Let $L_{e}(\mathbb{R})$ denote the Hilbert space with inner product $\langle f, g \rangle = \int_{-\infty}^{\infty}f(x)\overline{g(x)}e^{-x^2}dx$.
Let $T: L_{e}(\mathbb{R}) \to L_{e}(\mathbb{R})$ be an operator defined by $Tf(x) = f(x+1)$. I need to find the adjoint operator of $T$, $T^{*}$, and find $||T||$ in the operator norm.
I was able to find $T^{*}$, but unable to find the norm. I'll share my proof for $T^{*}$ and the progress I made on finding the norm (which might be useless towards finding an actual solution, but it's all I have).
Finding $T^{*}$:
$$ \langle Tf, g \rangle = \int_{-\infty}^{\infty} f(x+1)\overline{g(x)} e^{-x^2}dx =^{1} \int_{-\infty}^{\infty} f(t)\overline{g(t-1)}e^{-(t-1)^2}dt = \int_{-\infty}^{\infty} f(t)\overline{g(t-1)e^{t^2-(t-1)^2}} e^{-t^2}dt = \int_{-\infty}^{\infty} f(t) \overline{g(t-1)e^{2t-1}} e^{-t^2}dt = \langle f, T^{*}g \rangle.$$
In the equality marked by footnote $1$, I made a substitution $t = x+1$. Therefore: $$T^{*}g(t) = g(t-1)e^{2t-1}.$$
Now, for my progress on finding the norm (and some random ideas):
$$||Tf||^2 = \int_{-\infty}^{\infty}|f(x+1)|^{2}e^{-x^2}dx = \int_{-\infty}^{\infty}|f(t)|^{2} e^{-(t-1)^2}dt = \int_{-\infty}^{\infty} |f(t)|^{2}e^{2t-1}e^{-t^2}dt = \frac{1}{e} \int_{-\infty}^{\infty}|f(t)e^{t}|^{2}e^{-t^2}dt = \frac{1}{e}||fe^{t}||^2.$$ Is there an some kind of submultiplicativity inequality that I could use here?
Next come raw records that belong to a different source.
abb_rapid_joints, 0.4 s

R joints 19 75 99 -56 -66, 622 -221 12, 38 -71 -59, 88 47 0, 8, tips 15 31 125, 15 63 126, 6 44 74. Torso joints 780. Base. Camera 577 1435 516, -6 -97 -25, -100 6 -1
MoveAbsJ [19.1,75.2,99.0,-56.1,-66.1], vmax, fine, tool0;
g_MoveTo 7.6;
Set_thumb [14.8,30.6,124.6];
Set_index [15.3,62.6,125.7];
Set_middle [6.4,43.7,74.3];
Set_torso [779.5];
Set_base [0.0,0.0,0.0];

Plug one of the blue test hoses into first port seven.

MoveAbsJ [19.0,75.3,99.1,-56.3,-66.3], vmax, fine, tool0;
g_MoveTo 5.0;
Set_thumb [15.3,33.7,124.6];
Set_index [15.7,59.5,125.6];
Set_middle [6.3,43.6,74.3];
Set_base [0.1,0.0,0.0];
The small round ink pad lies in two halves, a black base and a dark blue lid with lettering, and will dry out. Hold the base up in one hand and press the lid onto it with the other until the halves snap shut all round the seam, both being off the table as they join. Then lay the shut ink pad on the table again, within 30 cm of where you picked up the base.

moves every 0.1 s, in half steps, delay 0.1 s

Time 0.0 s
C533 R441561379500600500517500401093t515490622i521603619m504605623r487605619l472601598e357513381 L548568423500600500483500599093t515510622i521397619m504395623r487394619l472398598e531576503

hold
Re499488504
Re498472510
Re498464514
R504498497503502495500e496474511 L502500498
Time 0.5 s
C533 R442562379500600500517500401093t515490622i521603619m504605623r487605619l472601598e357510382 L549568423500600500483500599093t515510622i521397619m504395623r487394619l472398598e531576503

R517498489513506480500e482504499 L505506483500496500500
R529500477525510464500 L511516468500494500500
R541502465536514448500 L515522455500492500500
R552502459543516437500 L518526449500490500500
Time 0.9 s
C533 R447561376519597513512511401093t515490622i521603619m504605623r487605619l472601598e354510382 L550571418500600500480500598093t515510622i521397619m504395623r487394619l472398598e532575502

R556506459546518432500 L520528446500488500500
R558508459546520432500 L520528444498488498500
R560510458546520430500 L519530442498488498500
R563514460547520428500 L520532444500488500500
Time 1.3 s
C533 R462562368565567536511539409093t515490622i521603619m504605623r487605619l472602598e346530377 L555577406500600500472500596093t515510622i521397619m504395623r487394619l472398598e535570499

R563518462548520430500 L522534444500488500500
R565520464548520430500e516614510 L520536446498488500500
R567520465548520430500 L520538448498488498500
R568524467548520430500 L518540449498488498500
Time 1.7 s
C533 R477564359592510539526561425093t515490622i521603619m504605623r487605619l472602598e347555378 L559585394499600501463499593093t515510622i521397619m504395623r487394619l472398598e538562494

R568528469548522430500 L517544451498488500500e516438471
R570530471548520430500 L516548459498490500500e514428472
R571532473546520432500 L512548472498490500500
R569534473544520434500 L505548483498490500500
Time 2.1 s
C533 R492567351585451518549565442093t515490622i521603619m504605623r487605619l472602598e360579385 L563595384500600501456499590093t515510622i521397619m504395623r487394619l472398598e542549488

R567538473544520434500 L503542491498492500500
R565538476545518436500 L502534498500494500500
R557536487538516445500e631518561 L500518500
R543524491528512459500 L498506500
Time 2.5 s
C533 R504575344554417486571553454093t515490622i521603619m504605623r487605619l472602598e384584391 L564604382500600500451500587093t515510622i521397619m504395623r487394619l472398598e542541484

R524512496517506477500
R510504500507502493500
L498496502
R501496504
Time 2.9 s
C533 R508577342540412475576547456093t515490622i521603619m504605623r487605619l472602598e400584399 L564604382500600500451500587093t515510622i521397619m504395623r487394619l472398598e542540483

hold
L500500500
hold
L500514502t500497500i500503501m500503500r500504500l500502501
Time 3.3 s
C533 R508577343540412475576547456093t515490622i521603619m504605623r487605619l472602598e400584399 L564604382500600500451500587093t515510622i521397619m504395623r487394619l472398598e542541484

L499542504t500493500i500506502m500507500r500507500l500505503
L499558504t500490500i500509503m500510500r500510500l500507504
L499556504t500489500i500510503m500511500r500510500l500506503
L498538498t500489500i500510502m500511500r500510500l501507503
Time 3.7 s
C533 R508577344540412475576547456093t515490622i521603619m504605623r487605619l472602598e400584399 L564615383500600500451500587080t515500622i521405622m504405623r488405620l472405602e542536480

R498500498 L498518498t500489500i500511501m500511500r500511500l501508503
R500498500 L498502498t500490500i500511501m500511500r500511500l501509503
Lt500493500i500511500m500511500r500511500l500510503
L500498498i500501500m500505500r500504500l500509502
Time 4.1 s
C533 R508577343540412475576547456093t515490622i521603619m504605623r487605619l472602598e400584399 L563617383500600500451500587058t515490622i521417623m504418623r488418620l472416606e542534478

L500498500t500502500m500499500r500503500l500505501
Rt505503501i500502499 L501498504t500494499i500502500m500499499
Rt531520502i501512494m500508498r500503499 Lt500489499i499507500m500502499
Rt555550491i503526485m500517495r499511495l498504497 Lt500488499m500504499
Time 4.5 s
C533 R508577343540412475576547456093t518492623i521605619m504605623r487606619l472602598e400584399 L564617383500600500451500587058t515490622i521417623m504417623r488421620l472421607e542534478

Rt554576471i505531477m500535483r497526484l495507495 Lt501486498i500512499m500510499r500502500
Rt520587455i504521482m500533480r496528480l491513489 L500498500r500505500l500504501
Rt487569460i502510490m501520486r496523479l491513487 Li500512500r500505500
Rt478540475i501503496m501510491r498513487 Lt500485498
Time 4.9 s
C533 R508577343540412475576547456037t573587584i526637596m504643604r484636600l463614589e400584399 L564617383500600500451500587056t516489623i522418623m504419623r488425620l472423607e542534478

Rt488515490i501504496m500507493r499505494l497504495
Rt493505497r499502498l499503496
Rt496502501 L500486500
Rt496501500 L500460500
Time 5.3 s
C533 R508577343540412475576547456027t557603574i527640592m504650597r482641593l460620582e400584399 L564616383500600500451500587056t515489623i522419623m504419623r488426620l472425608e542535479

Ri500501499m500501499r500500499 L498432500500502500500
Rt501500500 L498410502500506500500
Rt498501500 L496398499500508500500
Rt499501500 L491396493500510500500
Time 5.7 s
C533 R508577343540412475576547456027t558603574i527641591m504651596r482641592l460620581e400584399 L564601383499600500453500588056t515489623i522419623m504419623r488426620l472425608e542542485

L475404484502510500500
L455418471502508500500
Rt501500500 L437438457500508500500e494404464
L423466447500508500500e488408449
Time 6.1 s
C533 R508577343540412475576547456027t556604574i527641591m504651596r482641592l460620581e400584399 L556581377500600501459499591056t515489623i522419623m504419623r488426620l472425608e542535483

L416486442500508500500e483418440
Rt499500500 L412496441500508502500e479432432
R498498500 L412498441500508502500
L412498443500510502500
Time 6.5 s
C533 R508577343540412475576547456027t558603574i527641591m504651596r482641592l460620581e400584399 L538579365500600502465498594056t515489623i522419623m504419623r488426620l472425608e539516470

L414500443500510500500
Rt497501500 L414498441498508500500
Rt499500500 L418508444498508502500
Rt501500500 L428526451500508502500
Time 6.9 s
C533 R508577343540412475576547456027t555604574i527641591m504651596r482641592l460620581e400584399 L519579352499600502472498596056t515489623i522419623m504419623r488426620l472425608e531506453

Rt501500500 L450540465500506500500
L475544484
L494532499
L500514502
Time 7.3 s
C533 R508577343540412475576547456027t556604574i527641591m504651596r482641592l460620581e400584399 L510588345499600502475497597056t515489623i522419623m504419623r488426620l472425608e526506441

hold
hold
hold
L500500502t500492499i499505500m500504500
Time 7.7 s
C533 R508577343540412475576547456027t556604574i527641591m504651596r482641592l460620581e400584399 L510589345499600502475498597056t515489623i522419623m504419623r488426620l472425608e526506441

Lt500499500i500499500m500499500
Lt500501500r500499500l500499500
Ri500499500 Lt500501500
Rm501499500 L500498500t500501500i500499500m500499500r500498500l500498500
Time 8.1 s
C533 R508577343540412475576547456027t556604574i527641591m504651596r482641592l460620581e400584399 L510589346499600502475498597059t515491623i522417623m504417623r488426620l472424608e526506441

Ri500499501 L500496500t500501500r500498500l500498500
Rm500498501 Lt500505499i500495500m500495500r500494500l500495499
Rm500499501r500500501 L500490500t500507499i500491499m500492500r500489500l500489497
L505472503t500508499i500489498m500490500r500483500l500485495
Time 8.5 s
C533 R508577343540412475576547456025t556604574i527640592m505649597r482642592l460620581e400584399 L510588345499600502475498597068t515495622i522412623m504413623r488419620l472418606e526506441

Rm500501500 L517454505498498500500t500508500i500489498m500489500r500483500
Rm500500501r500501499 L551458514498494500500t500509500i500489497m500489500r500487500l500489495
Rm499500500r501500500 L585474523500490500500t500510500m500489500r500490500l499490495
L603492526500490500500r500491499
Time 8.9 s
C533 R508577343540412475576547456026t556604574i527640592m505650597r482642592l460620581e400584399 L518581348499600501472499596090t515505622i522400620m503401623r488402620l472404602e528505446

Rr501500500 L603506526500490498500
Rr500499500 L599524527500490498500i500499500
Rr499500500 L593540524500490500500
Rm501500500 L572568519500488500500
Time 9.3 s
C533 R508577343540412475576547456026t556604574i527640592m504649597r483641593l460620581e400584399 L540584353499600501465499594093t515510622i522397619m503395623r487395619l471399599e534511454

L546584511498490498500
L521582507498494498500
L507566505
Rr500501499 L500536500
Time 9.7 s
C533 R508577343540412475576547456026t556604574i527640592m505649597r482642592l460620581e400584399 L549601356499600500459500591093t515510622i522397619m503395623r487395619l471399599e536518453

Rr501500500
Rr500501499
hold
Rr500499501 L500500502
Also, some other ideas: finding $||T^{*}||$ instead of $||T||$; also, if I could prove $T$ is compact (which I also am not able to; I don't even know if it is), I could then use the fact that $TT^{*}$ is compact and self-adjoint, and therefore $||TT^{*}|| = ||T||^2 = \max_{\lambda} |\lambda|$, where the $\lambda$'s are the eigenvalues of $TT^{*}$.
However, I haven't made any progress on any of these.
We will prove that the operator $T$ is not bounded.
Consider $f(x)=e^{a x^2/2}$ with $0<a<1$ then $$\Vert f\Vert^2=\int_{-\infty}^\infty e^{(a-1)x^2}dx=\sqrt{\frac{\pi}{1-a}}<+\infty$$ And $$\eqalign{\Vert Tf\Vert^2&=\int_{-\infty}^\infty e^{a(x+1)^2}e^{-x^2}dx\\ &=e^{a}\int_{-\infty}^\infty e^{-(1-a)x^2+2ax}dx \\ &=e^{a+a^2/(1-a)}\int_{-\infty}^\infty \exp\left({-(1-a)\left(x-\frac{a}{1-a}\right)^2}\right)dx \\ &=e^{a/(1-a)}\int_{-\infty}^\infty e^{-(1-a)t^2}dt =e^{a/(1-a)}\Vert f\Vert^2 }$$ So, if $T$ is bounded then we must have $$\Vert T\Vert \ge \exp\left(\frac{a}{2(1-a)}\right)\quad\text{for $a\in(0,1)$}$$ This leads to a contradiction when $a$ approaches $1$. So, $T$ is not bounded.